Many projects read and write to files. Following course guidelines, we use the data_dir variable to store data in a consistent location, which for EDA is ~/earth-analytics/data. The landmapy/initial.py has function create_data_dir() to create a directory if it does not exist.

def create_data_dir(new_dir):
    import os
    import pathlib

    data_dir = os.path.join(
        pathlib.Path.home(),
        'earth-analytics',
        'data',
        new_dir
    )
    os.makedirs(data_dir, exist_ok=True)

    return data_dir

Store Magic Data

Store Magic stores user data on demand via the magic command %store blah in a named file in ~/.ipython/profile_default/db/autorestore/, and retrieve it with %store -r blah. This is useful for storing data between sessions or projects.
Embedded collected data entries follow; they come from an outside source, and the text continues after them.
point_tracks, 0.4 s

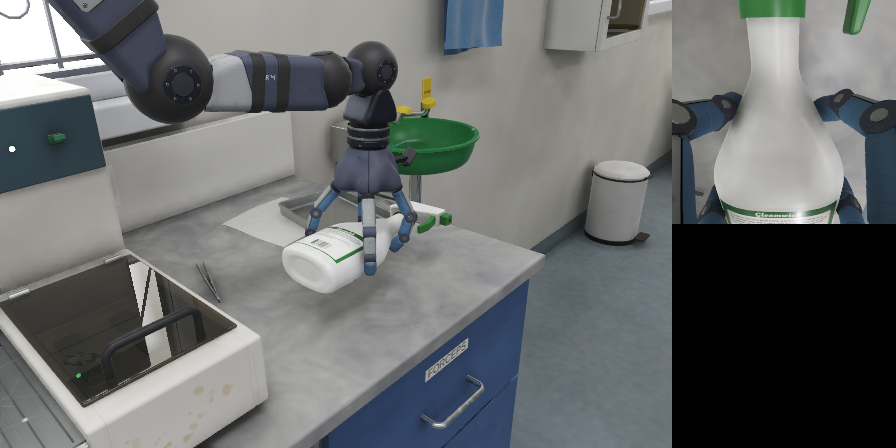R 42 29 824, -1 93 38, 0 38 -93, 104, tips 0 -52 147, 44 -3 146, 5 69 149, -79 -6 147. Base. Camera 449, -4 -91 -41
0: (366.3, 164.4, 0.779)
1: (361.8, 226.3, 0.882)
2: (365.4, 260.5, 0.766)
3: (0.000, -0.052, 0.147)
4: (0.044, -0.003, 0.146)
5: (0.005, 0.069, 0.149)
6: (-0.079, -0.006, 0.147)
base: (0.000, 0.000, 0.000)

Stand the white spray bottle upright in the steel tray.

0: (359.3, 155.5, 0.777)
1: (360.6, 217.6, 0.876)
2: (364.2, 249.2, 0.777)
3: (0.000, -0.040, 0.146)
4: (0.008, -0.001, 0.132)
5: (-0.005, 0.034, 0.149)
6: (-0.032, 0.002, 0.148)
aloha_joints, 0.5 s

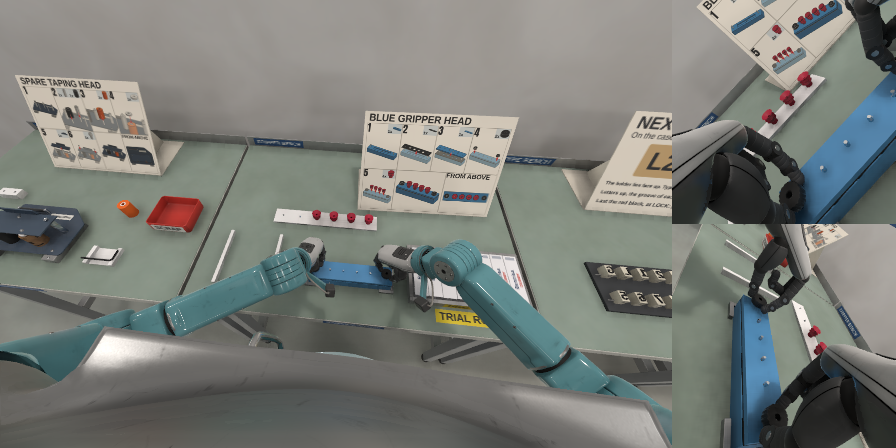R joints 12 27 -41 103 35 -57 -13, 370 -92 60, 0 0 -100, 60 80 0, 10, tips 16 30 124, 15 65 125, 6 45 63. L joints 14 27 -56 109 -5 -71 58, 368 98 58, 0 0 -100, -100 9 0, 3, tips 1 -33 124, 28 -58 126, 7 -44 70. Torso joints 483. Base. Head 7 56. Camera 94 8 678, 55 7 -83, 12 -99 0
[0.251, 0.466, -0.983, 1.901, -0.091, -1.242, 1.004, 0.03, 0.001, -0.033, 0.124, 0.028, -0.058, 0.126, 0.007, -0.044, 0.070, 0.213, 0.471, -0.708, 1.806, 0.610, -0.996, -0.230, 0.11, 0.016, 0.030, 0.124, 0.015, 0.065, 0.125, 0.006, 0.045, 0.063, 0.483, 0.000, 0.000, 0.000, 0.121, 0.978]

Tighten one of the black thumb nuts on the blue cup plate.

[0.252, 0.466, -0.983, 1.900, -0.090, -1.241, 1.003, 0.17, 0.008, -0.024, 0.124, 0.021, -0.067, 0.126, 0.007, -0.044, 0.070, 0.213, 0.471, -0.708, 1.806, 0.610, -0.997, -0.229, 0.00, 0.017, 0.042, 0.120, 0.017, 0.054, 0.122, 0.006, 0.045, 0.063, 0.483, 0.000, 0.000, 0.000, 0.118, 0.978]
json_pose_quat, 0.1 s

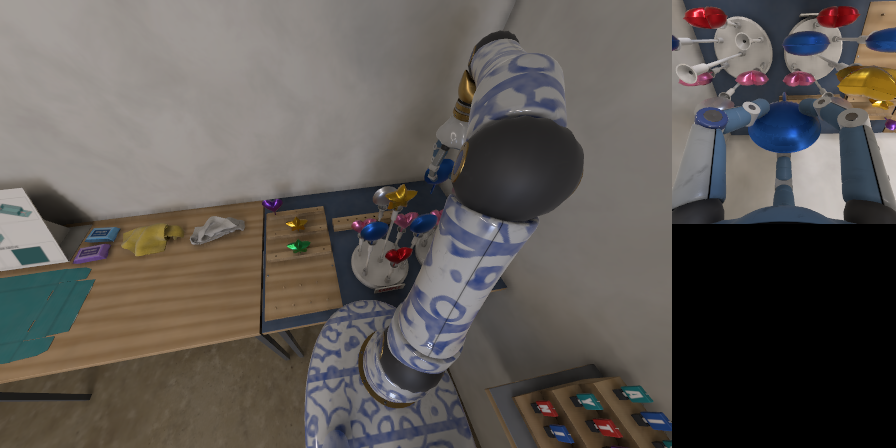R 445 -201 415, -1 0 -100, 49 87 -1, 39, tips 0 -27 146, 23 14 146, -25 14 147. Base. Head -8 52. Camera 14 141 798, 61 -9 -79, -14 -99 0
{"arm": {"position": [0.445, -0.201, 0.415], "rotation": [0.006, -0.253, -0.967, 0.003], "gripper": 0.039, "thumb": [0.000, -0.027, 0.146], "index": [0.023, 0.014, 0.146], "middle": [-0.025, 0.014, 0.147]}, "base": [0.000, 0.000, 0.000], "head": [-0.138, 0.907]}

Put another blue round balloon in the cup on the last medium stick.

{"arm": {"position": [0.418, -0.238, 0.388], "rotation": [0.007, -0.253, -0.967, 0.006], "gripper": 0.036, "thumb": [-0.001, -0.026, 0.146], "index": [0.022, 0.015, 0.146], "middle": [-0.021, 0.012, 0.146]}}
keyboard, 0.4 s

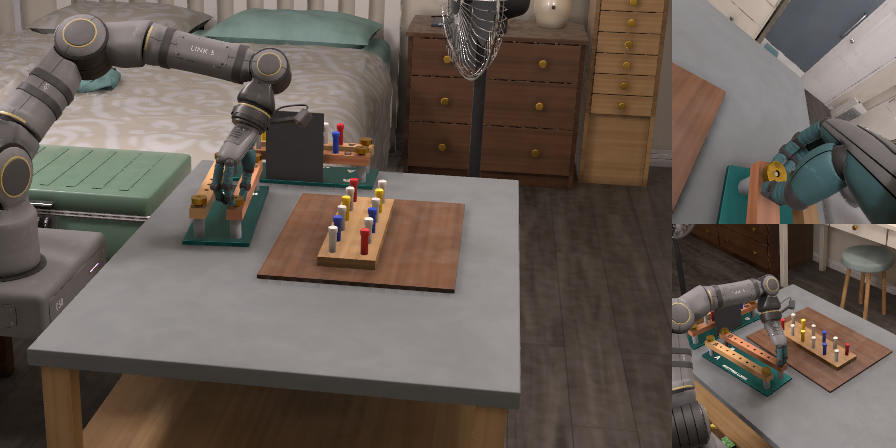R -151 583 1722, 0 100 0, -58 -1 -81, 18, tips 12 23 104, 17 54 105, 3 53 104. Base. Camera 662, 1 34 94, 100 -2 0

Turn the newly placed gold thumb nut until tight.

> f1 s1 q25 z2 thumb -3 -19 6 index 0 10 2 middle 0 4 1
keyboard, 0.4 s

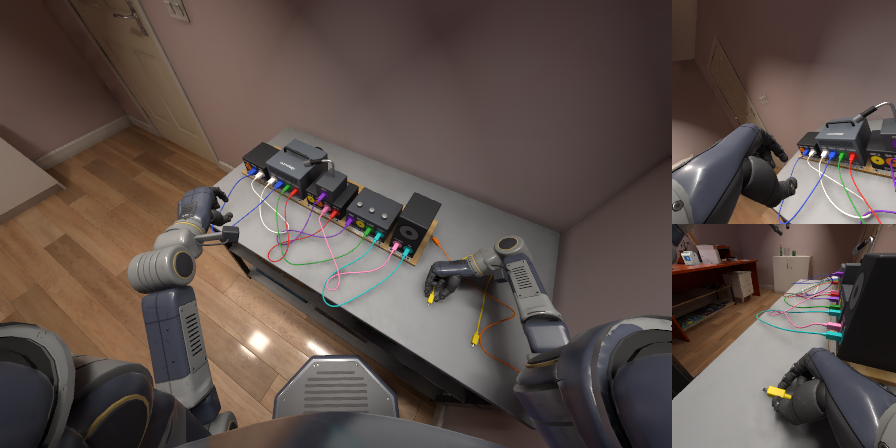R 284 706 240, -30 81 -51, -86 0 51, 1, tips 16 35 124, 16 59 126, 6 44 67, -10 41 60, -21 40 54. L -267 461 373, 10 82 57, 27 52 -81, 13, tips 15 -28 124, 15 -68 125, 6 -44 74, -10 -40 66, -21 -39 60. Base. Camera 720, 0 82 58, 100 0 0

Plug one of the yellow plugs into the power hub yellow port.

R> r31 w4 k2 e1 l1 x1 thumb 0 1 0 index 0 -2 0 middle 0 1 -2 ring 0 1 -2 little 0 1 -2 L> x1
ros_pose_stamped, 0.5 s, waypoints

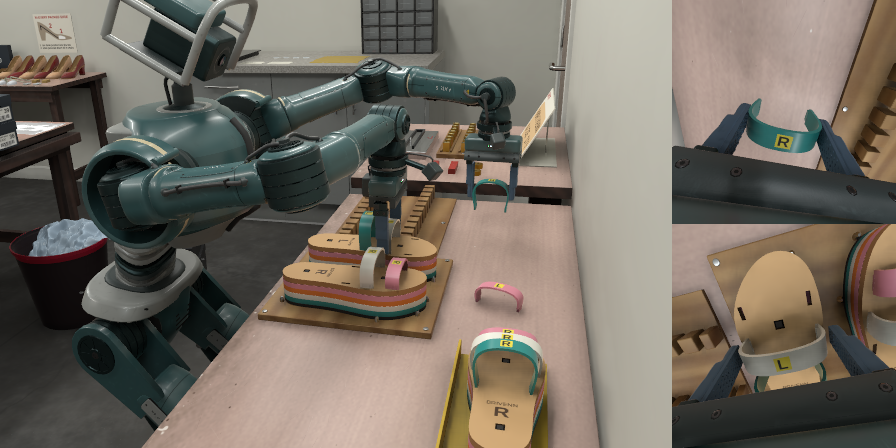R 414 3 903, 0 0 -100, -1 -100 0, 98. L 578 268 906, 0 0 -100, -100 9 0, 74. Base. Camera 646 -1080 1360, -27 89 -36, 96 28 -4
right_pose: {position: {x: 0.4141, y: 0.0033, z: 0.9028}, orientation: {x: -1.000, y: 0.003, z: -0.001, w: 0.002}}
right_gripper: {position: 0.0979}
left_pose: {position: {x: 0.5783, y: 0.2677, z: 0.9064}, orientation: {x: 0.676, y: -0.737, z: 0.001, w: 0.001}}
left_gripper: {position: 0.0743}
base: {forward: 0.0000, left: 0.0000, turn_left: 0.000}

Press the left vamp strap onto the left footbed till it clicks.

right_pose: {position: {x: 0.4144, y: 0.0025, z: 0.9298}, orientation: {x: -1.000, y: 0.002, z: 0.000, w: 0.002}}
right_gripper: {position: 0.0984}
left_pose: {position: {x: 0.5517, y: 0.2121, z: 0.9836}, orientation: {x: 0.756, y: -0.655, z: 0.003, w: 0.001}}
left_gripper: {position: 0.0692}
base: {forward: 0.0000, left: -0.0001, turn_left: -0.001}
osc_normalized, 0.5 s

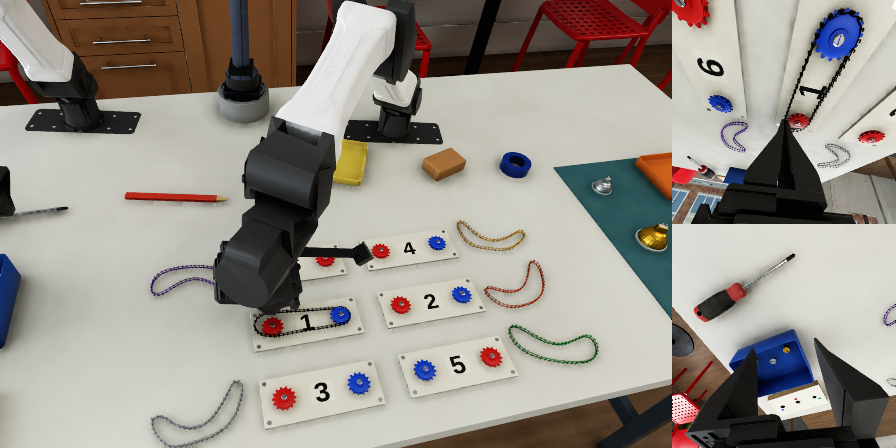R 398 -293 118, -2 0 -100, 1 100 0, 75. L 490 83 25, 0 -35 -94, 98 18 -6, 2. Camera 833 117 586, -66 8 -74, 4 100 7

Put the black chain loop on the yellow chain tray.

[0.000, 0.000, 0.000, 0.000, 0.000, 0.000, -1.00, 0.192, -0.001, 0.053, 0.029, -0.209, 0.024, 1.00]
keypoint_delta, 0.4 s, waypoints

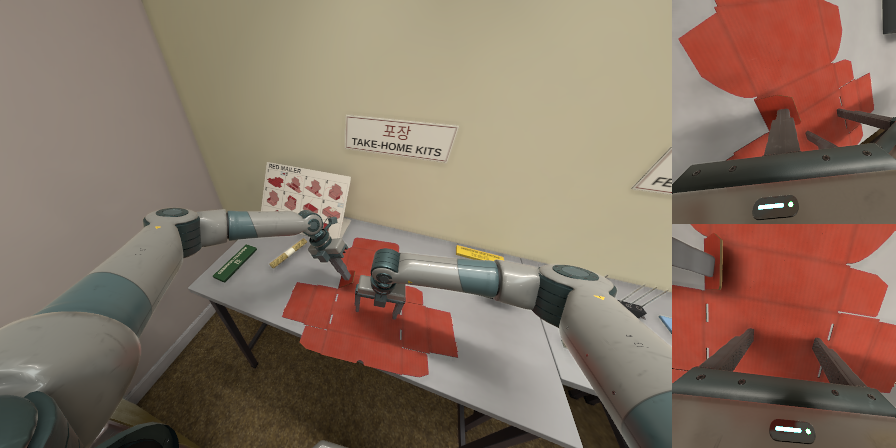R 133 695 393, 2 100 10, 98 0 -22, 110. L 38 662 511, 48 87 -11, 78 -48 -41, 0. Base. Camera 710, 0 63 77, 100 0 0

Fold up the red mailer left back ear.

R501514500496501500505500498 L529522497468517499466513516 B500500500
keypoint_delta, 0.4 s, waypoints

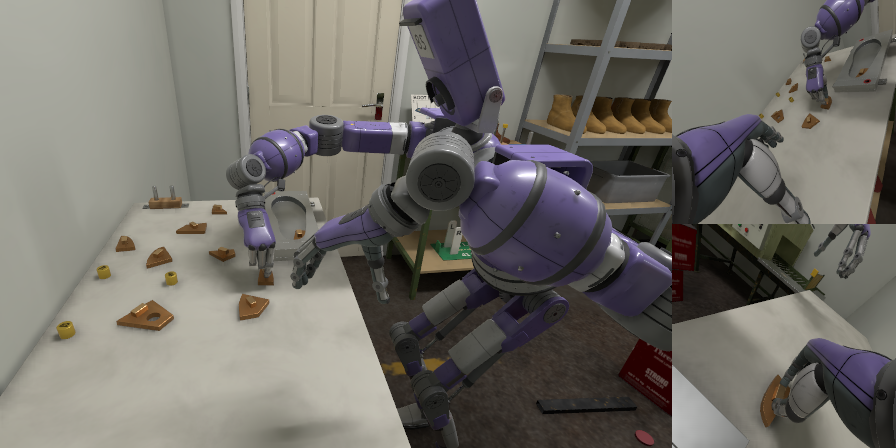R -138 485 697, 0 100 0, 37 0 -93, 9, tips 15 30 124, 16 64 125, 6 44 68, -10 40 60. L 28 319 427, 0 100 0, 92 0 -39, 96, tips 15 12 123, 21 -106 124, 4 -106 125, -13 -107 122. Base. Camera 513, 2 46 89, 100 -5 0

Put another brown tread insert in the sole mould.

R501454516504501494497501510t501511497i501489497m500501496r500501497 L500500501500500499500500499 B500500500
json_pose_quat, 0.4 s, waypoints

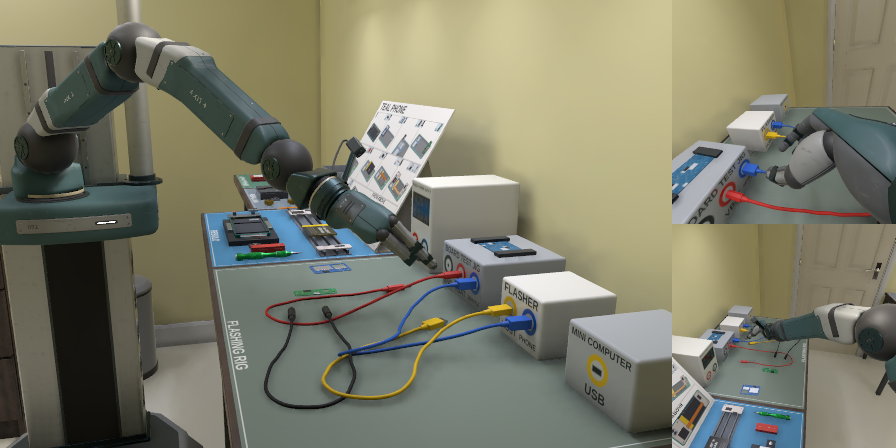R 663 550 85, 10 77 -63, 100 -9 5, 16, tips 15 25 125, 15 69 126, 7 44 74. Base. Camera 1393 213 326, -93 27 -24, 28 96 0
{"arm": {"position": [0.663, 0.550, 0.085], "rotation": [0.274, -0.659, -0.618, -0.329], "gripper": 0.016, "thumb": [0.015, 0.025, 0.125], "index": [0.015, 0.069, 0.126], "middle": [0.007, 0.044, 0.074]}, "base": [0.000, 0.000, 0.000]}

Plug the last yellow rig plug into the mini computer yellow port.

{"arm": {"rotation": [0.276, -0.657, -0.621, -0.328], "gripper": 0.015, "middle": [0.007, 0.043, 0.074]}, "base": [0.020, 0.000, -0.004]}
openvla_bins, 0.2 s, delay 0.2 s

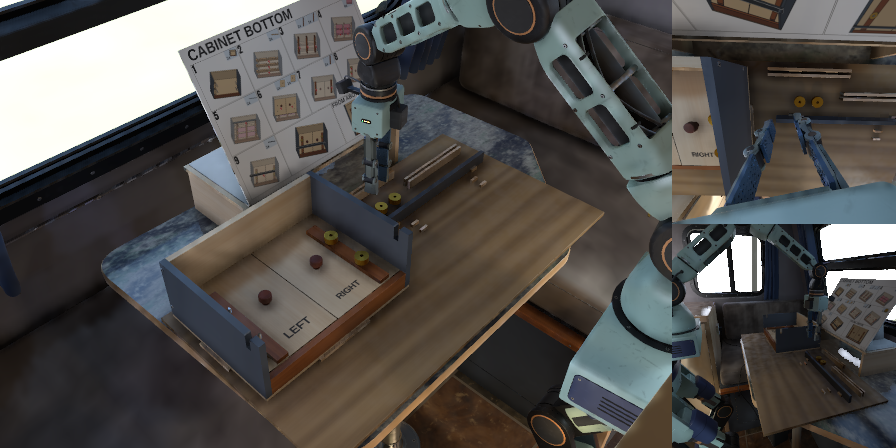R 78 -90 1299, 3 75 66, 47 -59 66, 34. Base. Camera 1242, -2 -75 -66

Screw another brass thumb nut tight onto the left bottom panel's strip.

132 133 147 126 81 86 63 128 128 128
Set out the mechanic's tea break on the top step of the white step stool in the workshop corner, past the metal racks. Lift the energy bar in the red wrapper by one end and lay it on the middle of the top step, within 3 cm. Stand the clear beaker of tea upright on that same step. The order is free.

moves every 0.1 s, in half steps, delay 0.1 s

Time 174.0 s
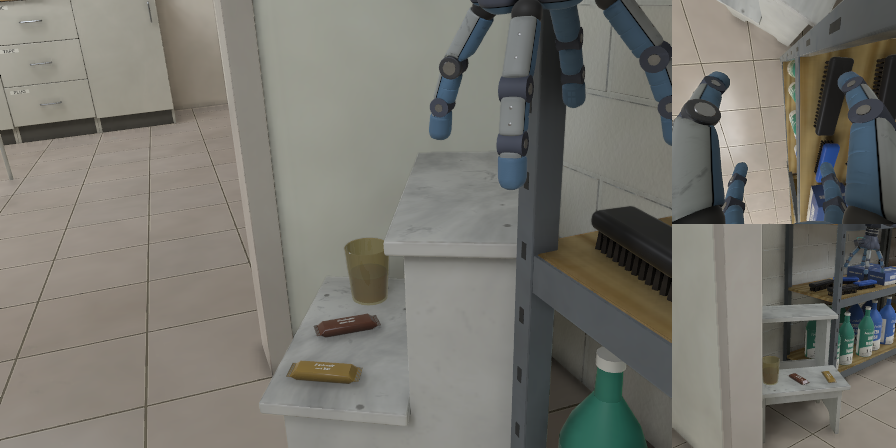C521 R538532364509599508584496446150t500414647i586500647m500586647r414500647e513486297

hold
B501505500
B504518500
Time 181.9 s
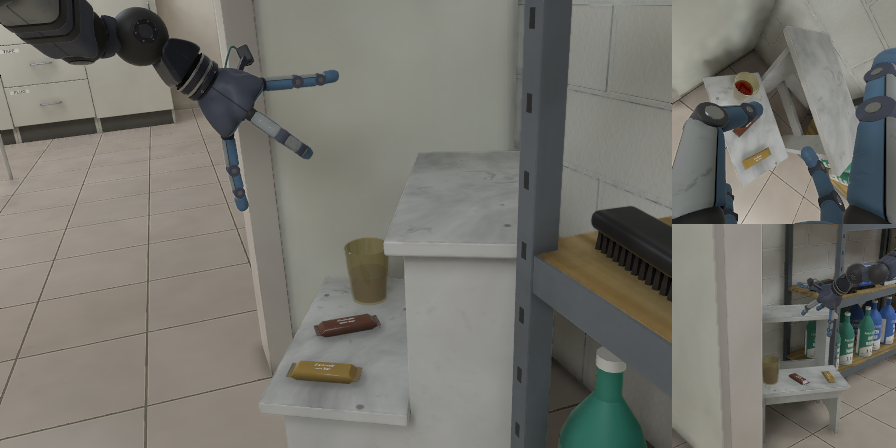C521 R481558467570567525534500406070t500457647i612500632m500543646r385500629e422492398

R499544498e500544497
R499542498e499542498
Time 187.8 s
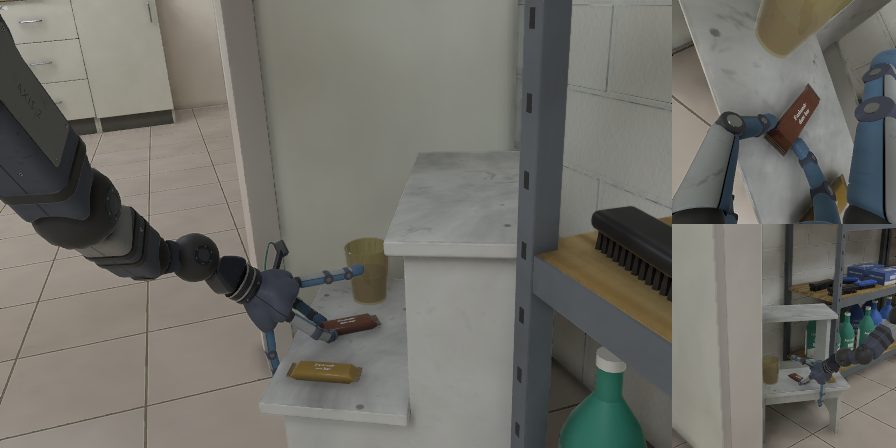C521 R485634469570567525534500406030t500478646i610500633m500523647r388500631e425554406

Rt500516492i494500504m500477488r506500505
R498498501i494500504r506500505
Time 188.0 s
The following code will try to retrieve the object buffalo_gdf if it was previously stored. The try statement checks if buffalo_gdf exists, creating a NameError exception if not, which leads to code to create and %store it.

%store -r buffalo_gdf
try:
    buffalo_gdf
except NameError:
    import geopandas as gpd
    # Assume `data_dir` is defined and `geojson` file is saved there.
    # Read all grasslands GeoJSON into `grassland_gdf`.
    grassland_url = f"{data_dir}/National_Grassland_Units_(Feature_Layer).geojson"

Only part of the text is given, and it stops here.